Geometric Constraints for Small Language Models to Understand and Expand Scientific Taxonomies
Abstract
Recent findings reveal that token embeddings of Large Language Models (LLMs) exhibit strong hyperbolicity. This insight motivates leveraging LLMs for scientific taxonomy tasks, where maintaining and expanding hierarchical knowledge structures is critical. Although potential, generally-trained LLMs face challenges in directly handling domain-specific taxonomies, including computational cost and hallucination. Meanwhile, Small Language Models (SLMs) provide a more economical alternative if empowered with proper knowledge transfer. In this work, we introduce SS-Mono (Structure-Semantic Monotonization), a novel pipeline that combines local taxonomy augmentation from LLMs, self-supervised fine-tuning of SLMs with geometric constraints, and LLM calibration.
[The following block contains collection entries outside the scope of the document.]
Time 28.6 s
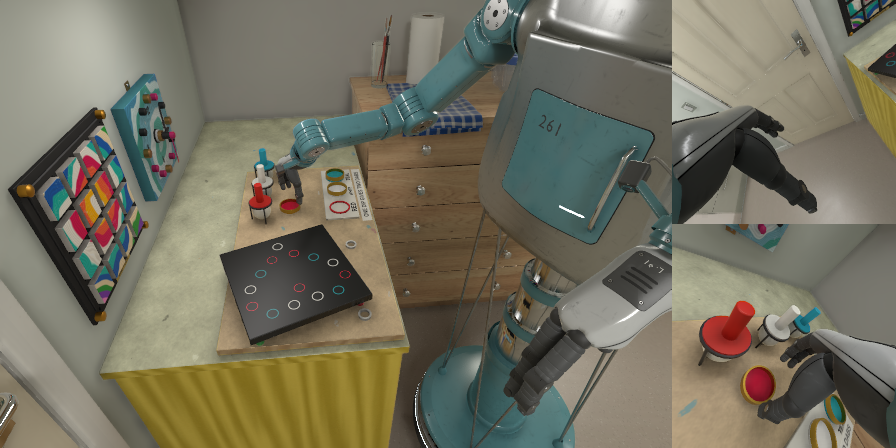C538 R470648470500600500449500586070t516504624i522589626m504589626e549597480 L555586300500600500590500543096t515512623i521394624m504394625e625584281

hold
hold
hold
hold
Our approach enables efficient and accurate taxonomy expansion across root, leaf, and intermediate nodes. Extensive experiments on both leaf and non-leaf expansion benchmarks demonstrate that a fine-tuned SLM (e.g., DistilBERT-base-110M) consistently outperforms frozen LLMs (e.g., GPT-4o, Gemma-2-9B) and domain-specific baselines. These findings highlight the promise of lightweight yet effective models for structured knowledge enrichment in scientific domains.